Constant Nieuwenhuys biography


Constant Nieuwenhuys pittore

Constant Nieuwenhuys, better known as Constant, was a Dutch painter and sculptor among the founders of the Cobra group. He was born in Amsterdam on 21 July 1920. Even as a child, Constant demonstrated great talent in drawing and music. At just sixteen, he painted his first work, De Emmaüsgangers , which depicts the revelation of Jesus to two of his followers at Emmaus. Unable to purchase drawing materials, Constant executed the work on a jute sugar bag with pigments that he had bought from a house painter. After a year of studies at the School of Arts and Crafts, from 1939 to 1941, Constant attended the State Academy of Fine Arts. From 1941 to 1943 he lived and worked in Bergen until that the city is not evacuated by the Germans forcing Constant and his family to return to Amsterdam. During this period, he leads a clandestine life to escape the Nazi occupation. After the war, he freely resumed his artistic activity and began to experiment with multiple techniques. In 1946 he went to Paris for the first time where he met the young Danish painter Asger Jorn with whom he formed a lasting friendship . In July 1948, Constant together with Corneille, Karel Appel and his brother Jan Nieuwenhuys founded the magazine Reflex in which he reiterated the importance of artistic research even more than the work itself. Also in 1948, on the terrace of the Notre Dame café in Paris, the founders of the magazine Reflex were joined by Christian Dotremont and Joseph Noiret from Belgium and Asger Jorn from Denmark to form the CoBrA group, a name created by Dotremont and deriving from the first letters of their hometowns: Copenhagen, Brussels and Amsterdam. The members of the group opposed aesthetics in painting and bourgeois art in general. The group exhibited in two large collective exhibitions: one in Amsterdam in 1949 and one in Liège in 1951 during which the group disbanded.

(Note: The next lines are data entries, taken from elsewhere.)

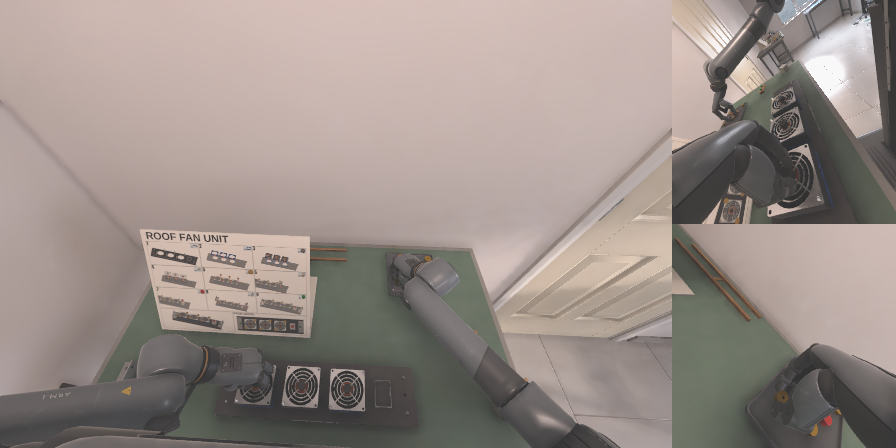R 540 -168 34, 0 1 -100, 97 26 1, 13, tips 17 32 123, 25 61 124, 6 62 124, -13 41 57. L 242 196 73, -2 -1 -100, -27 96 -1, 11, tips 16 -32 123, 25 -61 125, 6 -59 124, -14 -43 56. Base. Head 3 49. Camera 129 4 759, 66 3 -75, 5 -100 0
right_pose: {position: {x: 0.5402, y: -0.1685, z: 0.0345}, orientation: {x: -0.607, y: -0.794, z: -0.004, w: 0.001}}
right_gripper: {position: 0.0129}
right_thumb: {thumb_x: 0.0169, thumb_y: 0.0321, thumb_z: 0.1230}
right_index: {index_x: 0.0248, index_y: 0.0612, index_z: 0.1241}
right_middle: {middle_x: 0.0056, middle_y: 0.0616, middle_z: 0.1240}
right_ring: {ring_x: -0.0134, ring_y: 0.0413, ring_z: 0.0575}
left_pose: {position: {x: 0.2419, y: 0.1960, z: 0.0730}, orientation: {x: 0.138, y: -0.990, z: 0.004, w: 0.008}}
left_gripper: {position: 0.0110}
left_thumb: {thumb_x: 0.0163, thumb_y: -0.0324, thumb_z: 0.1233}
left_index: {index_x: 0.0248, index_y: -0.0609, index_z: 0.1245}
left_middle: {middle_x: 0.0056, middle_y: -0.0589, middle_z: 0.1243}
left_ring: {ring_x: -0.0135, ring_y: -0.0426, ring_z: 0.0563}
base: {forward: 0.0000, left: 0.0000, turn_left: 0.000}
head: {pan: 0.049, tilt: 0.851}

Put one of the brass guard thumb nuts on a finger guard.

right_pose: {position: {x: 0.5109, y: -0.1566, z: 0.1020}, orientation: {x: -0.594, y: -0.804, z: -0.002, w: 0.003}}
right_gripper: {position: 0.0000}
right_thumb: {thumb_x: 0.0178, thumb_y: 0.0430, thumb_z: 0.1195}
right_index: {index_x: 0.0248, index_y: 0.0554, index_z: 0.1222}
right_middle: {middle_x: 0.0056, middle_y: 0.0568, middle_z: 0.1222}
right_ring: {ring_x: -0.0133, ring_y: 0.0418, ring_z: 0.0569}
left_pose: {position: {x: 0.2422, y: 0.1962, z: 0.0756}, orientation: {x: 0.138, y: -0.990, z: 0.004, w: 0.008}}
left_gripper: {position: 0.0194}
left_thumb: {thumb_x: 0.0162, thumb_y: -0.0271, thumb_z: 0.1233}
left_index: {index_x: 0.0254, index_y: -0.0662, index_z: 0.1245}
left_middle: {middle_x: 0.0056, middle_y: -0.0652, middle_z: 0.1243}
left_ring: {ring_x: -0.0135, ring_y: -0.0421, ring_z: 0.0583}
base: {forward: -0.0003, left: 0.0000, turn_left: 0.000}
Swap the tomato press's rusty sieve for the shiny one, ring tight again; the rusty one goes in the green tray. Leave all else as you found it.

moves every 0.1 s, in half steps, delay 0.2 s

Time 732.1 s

Returning to Amsterdam in the summer of 1952, Constant developed an interest in spatial architecture and three-dimensional works. In the same year, he received a scholarship from the Arts Council of Great Britain to study in London for three months. Back in Amsterdam he works on the creation of a utopian city: New Babylon , the condition of an "other" culture based on the possibility of creating in freedom. In the same period, Constant and Asger Jorn founded the Situationist International, a movement that brings together the International Movement for an Imagist Bauhaus and the Lettrist International.In 1969, Constant returned to painting, watercolor and graphics by applying the technique of colourism. Following this technique, the artist does not use charcoal or pencil sketches but applies the color directly to the canvas with the brush, building soft transitions instead of sharp outlines. The most important characteristic of this technique is the way in which light is expressed in the painting by integrating it into the color.
Constant passed away in Amsterdam on 1 August 2005.